Symbol der Hoffnung und des Wandels
So mancher Engel, der uns im Leben begegnet, wird vielleicht übersehen – aber dieser nicht. Der 20 Meter hohe „Angel of the North“ breitet seine Flügel auf einem Hügel nahe der nordenglischen Stadt Gateshead wie zu einer Umarmung aus. Längst ist die Skulptur zu einem Sinnbild einer Region geworden, die sich nach dem Ende der Kohle- und Stahl-Ära wandeln musste, weg von der Schwerindustrie, hin zu Dienstleistung, Kultur und Kunst (ähnlich wie in Deutschland das Ruhrgebiet). Seit 1998 steht der Engel dort, für die Menschen aus Gateshead und Newcastle hat er – nach anfänglicher Skepsis – eine vergleichbare Bedeutung wie die Freiheitsstatue für New York.
Posing mit dem stählernen Engel
Wer sich mit ihm fotografieren lässt, nimmt meist automatisch dieselbe Pose ein und breitet die Arme aus; das lässt sich immer wieder beobachten. Es muss inzwischen Millionen solcher Fotos geben. Im Gegensatz zur Figur, die kein Gesicht hat, lächeln die Nachahmer aber fast immer beseelt. Das ist auch ganz richtig so, denn Künstler Antony Gormley hat sein Werk als Symbol der Hoffnung gedacht.
Unter der Skulptur wurde zwei Jahrhunderte lang Kohle abgebaut. Die Arbeit war gefährlich, die Umgebung düster, da brauchten die Menschen einen Schutzengel. Antony Gormley hat ihn sozusagen ans Tageslicht geholt und auch das Material mit Bedacht ausgewählt: Es sollte Stahl sein, um an die Zeit der Schwerindustrie zu erinnern, und zwar Cortenstahl. Er bildet eine rostrote oxidierte Schicht und damit seinen eigenen Wetterschutz.
Der Engel des Nordens hat eine Flügelspannweite von 54 Metern, mehr als eine Boeing 757, und wird von einem tonnenschweren Betonfundament gehalten. Seine Flügel sind gerippt und so konzipiert, dass sie auch Stürmen standhalten.
Rekordpreise für die Modelle
Bevor die Skulptur geschmiedet wurde, fertigte der Künstler, wie es üblich ist, maßstabsgetreue Modelle.
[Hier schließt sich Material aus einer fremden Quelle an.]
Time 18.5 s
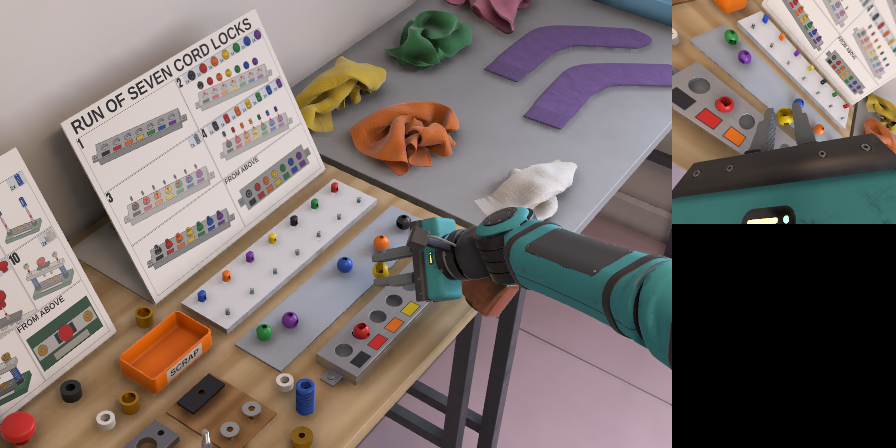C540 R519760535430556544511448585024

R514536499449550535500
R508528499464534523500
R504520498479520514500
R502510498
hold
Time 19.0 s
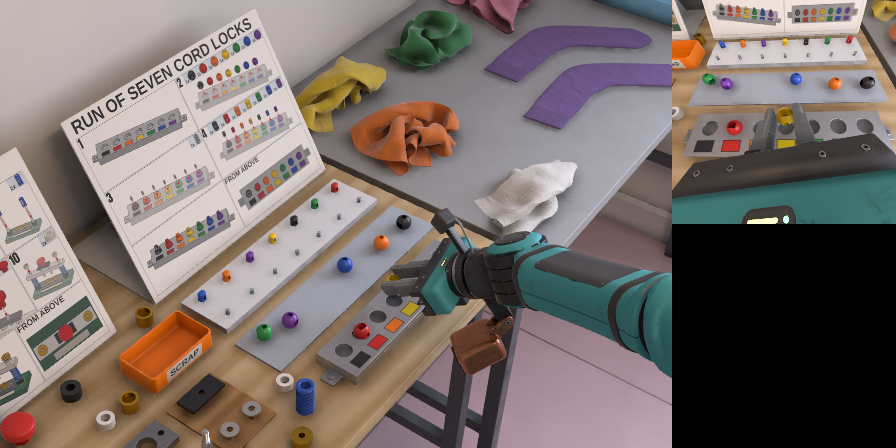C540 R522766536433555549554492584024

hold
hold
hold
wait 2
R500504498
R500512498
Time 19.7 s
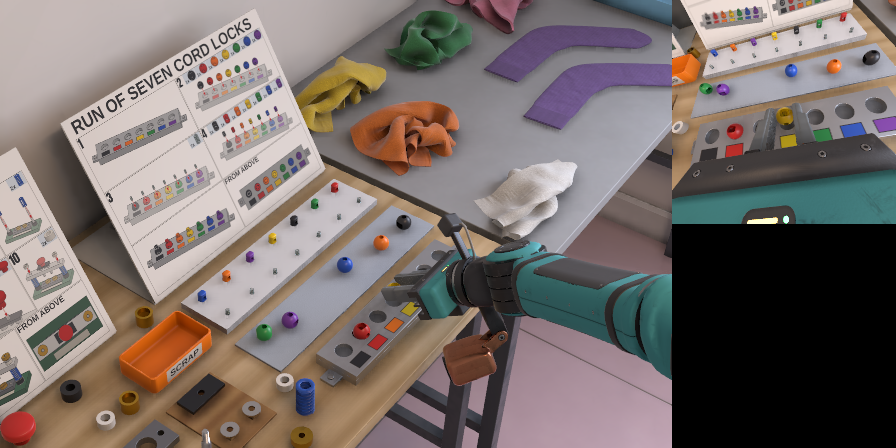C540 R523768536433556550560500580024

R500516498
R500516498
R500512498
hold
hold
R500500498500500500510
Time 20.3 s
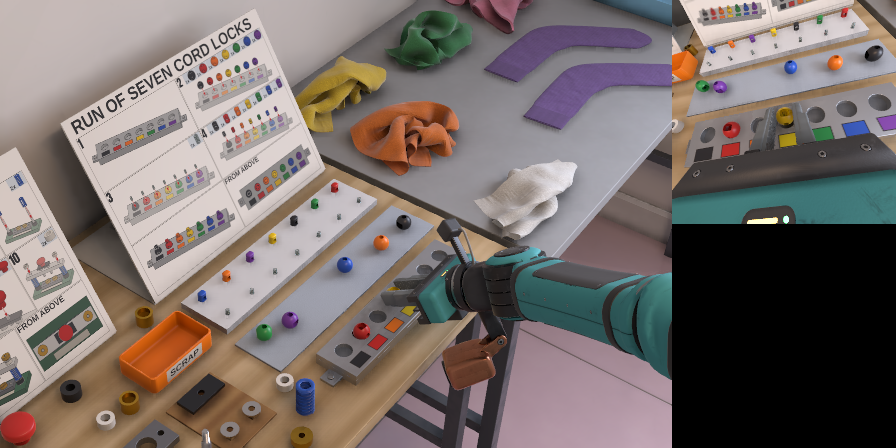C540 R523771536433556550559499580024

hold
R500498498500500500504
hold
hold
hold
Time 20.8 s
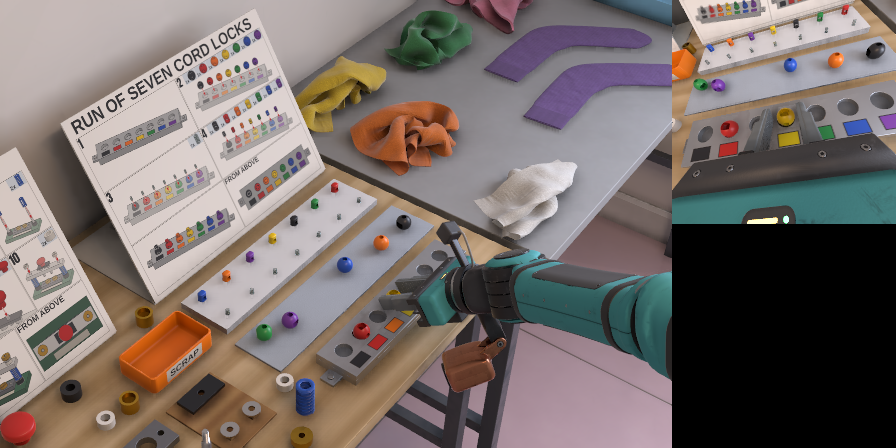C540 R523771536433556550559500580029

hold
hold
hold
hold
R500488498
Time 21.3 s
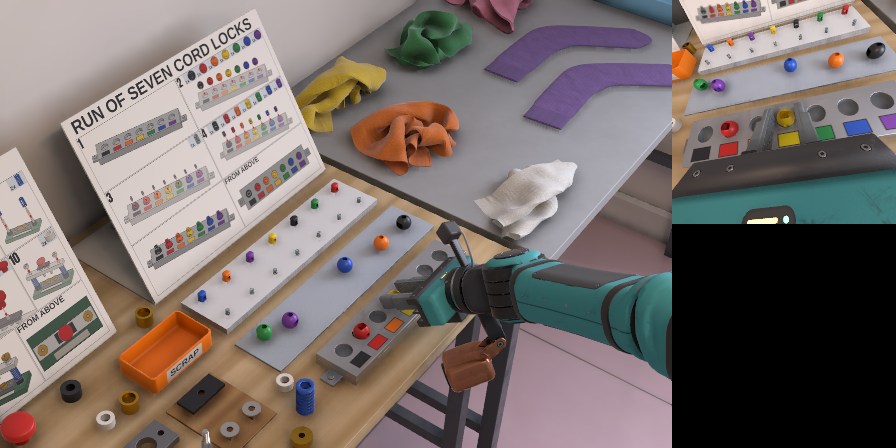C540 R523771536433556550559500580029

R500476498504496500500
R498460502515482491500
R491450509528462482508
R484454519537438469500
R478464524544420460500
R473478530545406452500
Diese Mini-Engel sind heute begehrte Sammlerstücke; eine 1,90 Meter hohe Figur erzielte bei einer Auktion fast dreieinhalb Millionen Pfund. Wo sie heute steht, ist unbekannt, der Ersteigerer blieb anonym. Ein anderes Modell verschönert den Skulpturengarten des Nationalmuseums im australischen Canberra.
Die Aufstellung der riesigen Engelsfigur war Teil eines Programms zur Umgestaltung, mit dem Gateshead und die direkte Nachbarstadt Newcastle gemeinsam versuchten, den Wandel zu gestalten. So entstanden neue Kulturzentren, Galerien und Museen sowie Bürogebäude. Das Ufer des Tyne, einst eine verrufene Gegend, ist heute auf beiden Seiten des Flusses zum Schmuckstück geworden und wird von historischen wie neuen Brücken überspannt.
PS. Die Stadt Gateshead liegt auf der einen Seite des Flusses Tyne, gegenüber befindet sich Newcastle upon Tyne. Beide Städte sind durch zehn Brücken verbunden, darunter die Gateshead Millennium Bridge.